3) focus not only high-level women’s participation (e.g., advocating for women parliamentarians in connection with MDG 3,but promote women’s leadership at the community level (town councils; heading up parent-teacher, farming and credit associations, etc.); and

4) create more opportunities for women working at different levels to develop complementary activities and work.

The participants agreed that such discussions among representatives of “professionals” and “grassroots women” should be promoted both nationally and internationally, with a pre-conference for women before the Washington AIDS Conference being a desirable goal.

Finally, a session entitled “We hear the thunder but we see no rain” examined the situation of funding for women’s rights work. There was agreement that the funds available are pitifully and unacceptably low and that more must be done to advocate for and track governmental accountability in this regard. There was also agreement that women’s organizations need more funds and capacity-building to even be able to carry out such advocacy and accountability work. However, opinions differed as to whether it would be feasible or even desirable to create more indicators on gender equality. In my view, it would be useful if we did do more to measure progress towards gender equality, including promotion of gender equality within our own organizations and networks.

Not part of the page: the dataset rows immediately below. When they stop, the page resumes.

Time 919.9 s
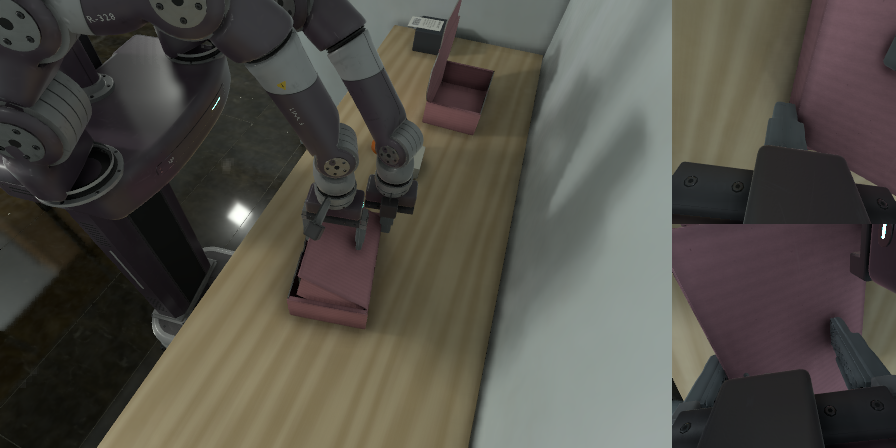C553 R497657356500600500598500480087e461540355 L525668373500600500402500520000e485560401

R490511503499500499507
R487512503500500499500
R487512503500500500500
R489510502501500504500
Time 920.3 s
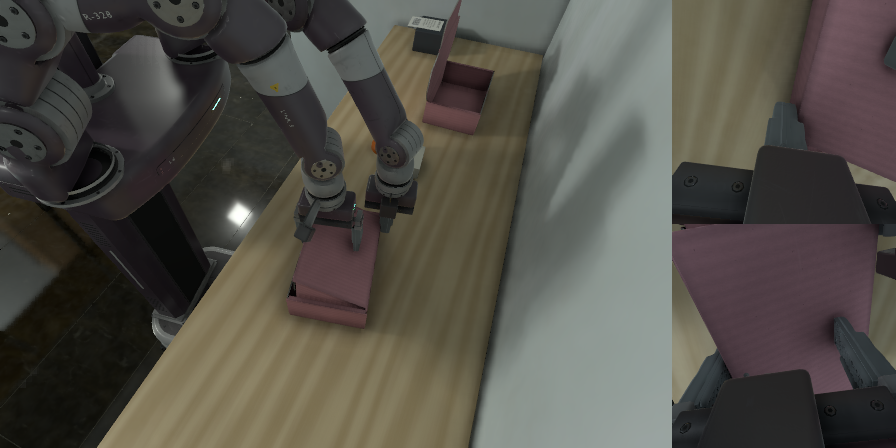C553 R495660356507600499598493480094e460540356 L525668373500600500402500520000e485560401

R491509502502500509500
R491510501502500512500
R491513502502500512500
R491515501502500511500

This session’s call for a plenary presentation on the topic of funding for women’s rights at the next AIDS Conference was heartily endorsed by those present. Indeed, a point on which women agreed in all these early sessions is that women’s issues certainly need to be a much larger part of the official program of the next International AIDS Conference to be held in Washington, DC (22-27 July 2012). As one woman noted, we must ensure that women are not pushed to the edges – including the edges of the conference (i.e., early morning, evening and satellite/side event sessions).

What may determine whether this happens is the degree to which we take to heart some of the early recommendations from these first two days: pursue a more inter-generational approach to examining and addressing women’s situations, needs and desires; advocate more effectively for the importance of qualitative data to support interventions that truly respond to women’s concerns and promote fulfillment of their rights; and increase efforts to have more women’s voices heard, both by creating spaces for women to exercise their leadership effectively at the grassroots, national and international levels and by vigorously promoting and making visible how women’s work and advocacy at the grassroots, national and international levels can be complementary and mutually reinforcing.